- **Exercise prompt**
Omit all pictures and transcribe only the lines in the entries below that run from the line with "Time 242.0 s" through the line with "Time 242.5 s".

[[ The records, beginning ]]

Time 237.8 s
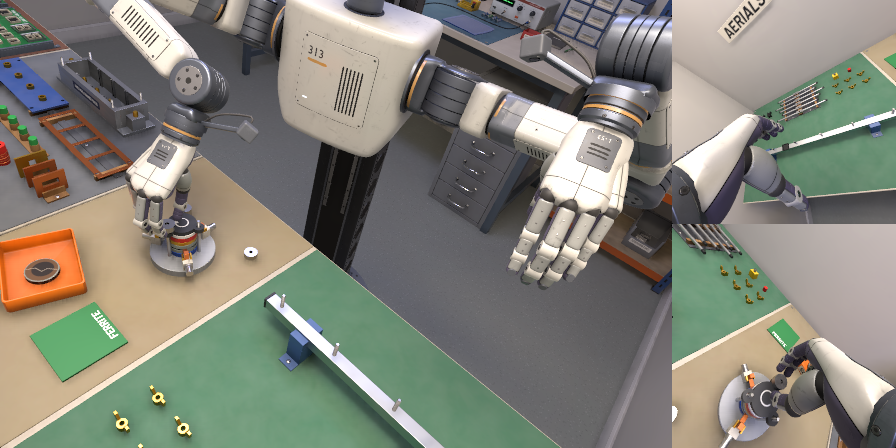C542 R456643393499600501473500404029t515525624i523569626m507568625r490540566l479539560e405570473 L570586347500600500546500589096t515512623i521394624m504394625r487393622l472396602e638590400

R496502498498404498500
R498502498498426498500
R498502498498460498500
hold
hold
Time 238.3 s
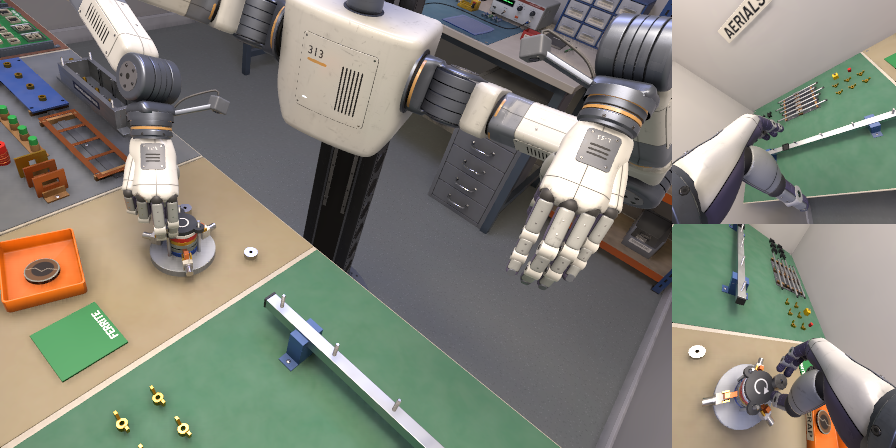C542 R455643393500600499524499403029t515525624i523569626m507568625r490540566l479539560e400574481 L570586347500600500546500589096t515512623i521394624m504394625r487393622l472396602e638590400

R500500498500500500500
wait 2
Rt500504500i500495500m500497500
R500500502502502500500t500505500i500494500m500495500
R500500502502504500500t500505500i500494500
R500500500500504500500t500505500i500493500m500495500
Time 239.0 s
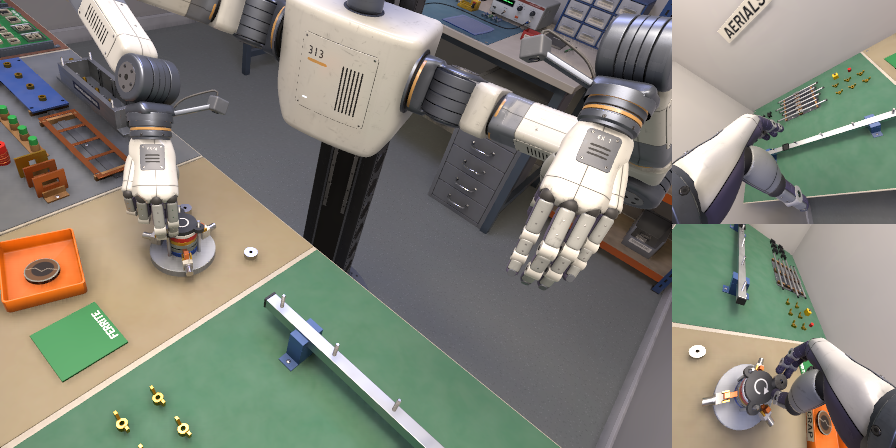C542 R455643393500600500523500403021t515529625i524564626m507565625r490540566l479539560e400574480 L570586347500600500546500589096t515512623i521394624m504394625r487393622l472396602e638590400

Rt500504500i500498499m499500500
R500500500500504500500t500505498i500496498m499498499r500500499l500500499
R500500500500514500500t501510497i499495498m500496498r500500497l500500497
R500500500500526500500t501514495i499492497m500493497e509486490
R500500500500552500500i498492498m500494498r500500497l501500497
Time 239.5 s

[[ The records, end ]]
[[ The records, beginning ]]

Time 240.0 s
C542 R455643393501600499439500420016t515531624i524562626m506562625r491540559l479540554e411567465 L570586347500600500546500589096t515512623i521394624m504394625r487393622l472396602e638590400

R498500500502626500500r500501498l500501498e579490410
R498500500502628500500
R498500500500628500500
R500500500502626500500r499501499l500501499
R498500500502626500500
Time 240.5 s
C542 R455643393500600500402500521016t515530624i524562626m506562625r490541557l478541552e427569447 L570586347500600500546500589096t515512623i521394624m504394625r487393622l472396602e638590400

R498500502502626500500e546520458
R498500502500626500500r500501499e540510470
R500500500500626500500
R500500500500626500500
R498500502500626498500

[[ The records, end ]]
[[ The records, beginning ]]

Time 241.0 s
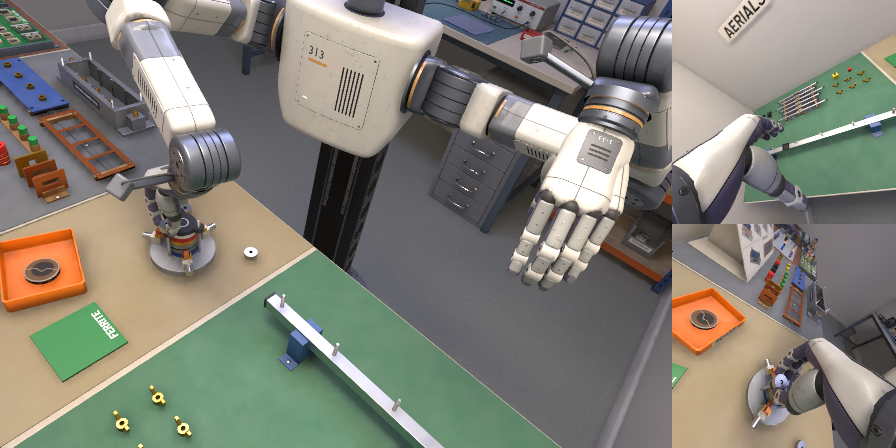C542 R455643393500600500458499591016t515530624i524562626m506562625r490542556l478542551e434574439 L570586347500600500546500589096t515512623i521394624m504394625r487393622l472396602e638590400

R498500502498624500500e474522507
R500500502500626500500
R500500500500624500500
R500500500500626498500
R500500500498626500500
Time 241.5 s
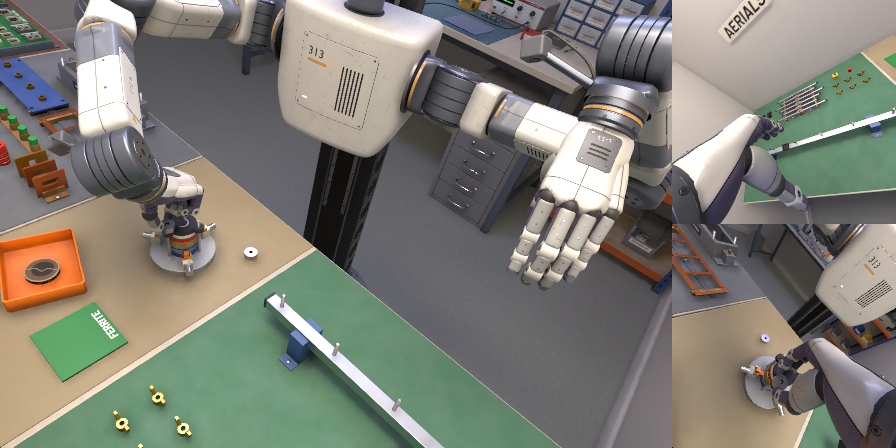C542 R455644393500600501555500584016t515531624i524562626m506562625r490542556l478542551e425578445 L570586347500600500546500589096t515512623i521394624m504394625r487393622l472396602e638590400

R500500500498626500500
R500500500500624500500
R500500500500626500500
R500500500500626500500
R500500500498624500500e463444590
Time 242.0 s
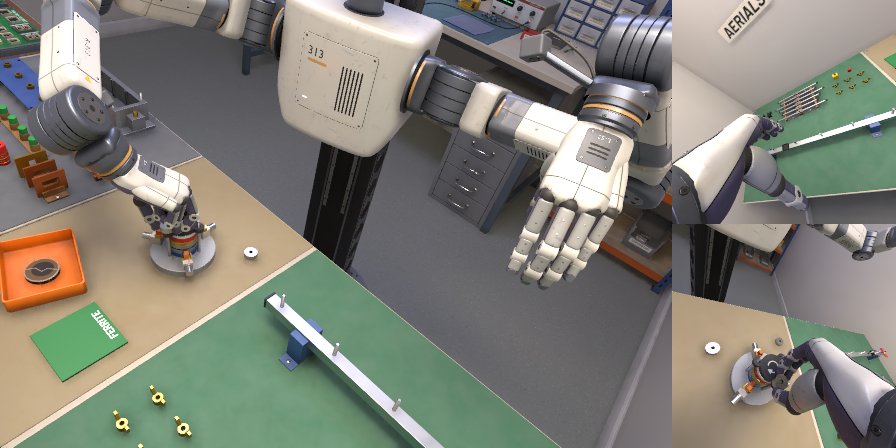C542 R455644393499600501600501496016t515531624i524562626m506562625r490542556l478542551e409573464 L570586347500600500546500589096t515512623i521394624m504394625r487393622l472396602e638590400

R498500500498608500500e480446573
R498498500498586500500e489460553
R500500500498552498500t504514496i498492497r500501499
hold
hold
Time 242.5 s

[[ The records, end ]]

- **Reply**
Time 242.0 s
C542 R455644393499600501600501496016t515531624i524562626m506562625r490542556l478542551e409573464 L570586347500600500546500589096t515512623i521394624m504394625r487393622l472396602e638590400

R498500500498608500500e480446573
R498498500498586500500e489460553
R500500500498552498500t504514496i498492497r500501499
hold
hold
Time 242.5 s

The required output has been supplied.